Cracker by Damian Christie

Go Fish.

Finally we know the election date. And it’s the same one we knew all along. Ho-hum. At least now the media can stop rocking itself to sleep muttering “September seventeenth… definitely definitely September seventeenth…”

And much like the card game Memory, we can start matching Labour and National’s policies against each other. The difference being, in a game of Political Memory, the pledge cards sport pictures of made-over politicians and cost hundreds of millions of dollars each. And they prefer it when the voters don't remember them.

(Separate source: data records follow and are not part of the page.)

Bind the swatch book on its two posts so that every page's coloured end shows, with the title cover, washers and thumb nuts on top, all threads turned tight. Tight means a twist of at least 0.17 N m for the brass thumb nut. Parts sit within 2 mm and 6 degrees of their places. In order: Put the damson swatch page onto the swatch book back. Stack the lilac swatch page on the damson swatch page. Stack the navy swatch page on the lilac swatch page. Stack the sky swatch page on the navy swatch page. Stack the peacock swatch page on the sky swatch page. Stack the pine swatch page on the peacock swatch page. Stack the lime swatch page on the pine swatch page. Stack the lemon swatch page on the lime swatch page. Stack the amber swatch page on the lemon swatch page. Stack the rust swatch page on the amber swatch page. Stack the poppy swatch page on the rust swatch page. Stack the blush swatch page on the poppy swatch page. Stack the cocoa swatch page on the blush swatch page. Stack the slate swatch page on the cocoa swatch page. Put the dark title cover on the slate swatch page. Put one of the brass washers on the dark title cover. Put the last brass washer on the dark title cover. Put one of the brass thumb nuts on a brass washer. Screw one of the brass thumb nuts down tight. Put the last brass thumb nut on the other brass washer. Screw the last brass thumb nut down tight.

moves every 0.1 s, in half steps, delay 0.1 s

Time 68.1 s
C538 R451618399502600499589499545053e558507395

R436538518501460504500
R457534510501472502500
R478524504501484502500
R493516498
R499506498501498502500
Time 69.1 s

Labour successfully distracted attention from National’s student loan announcement by having Trevor Mallard jump up and down on a trampoline wearing a pair of cut-off jean shorts and a bikini top. It wasn’t pretty, but it worked.

However Labour must have noticed that some of us, i.e. those of us with huge loans, pricked up our ears at National’s announcement. And so they’ve tried to go one better, promising No Interest on Student Loans, as long as you live in New Zealand.

The right-wingers are already jumping up and down, screaming about perverse incentives – if there’s no interest surely EVERYONE will borrow as much as they possibly can, damn the torpedoes. Smart parents will use their children’s loan accounts as investment portfolios etc etc.

Well maybe. Although there are two important caveats on Labour’s scheme.

1. You must keep living in New Zealand.

2. It's not guaranteed to last forever.

Therefore any student considering moving overseas, or that this is merely a pre-election bribe to be revoked at will, would be well advised to borrow carefully. Unless of course you're so damned rich you don't need to actually use the student loan money, and can just chuck the whole lot into solid investments. (And if you're that rich, are you really going to fluff around investing each paltry weekly installment just so you can reap the returns off a few grand each year?)

It should also be noted, if these perverse incentives do exist, they also exist in National's rebate scheme, albeit to a lesser degree. Although with no interest, as under Labour's scheme, why would you ever try and reduce your loan through voluntary repayments, as opposed to just sticking the money into a savings account?

If you're interested in what'll happen to your own loan under a zero interest policy, there's a calculator here. Probably wouldn't hurt to check the numbers through a calculator not provided by the Labour party though...

At this point, I should make it clear out that by doubting the Nats' trustworthiness in my last post, I wasn't supporting Labour. My enemy's enemy is not my friend etc. And two months from the election, I ain't got no friends.

Still, this simple fact didn't prevent an even simpler character named Nick, using the charming email moniker, ahem, showing me the flaws in my argument. Apparently not only am I a lefty, but also (and I quote):

...an ugly four-eyed cock-biting fuckwit.

Obviously he missed my post on the laser eye surgery. These days I'm only a two-eyed cock-biting fuckwit.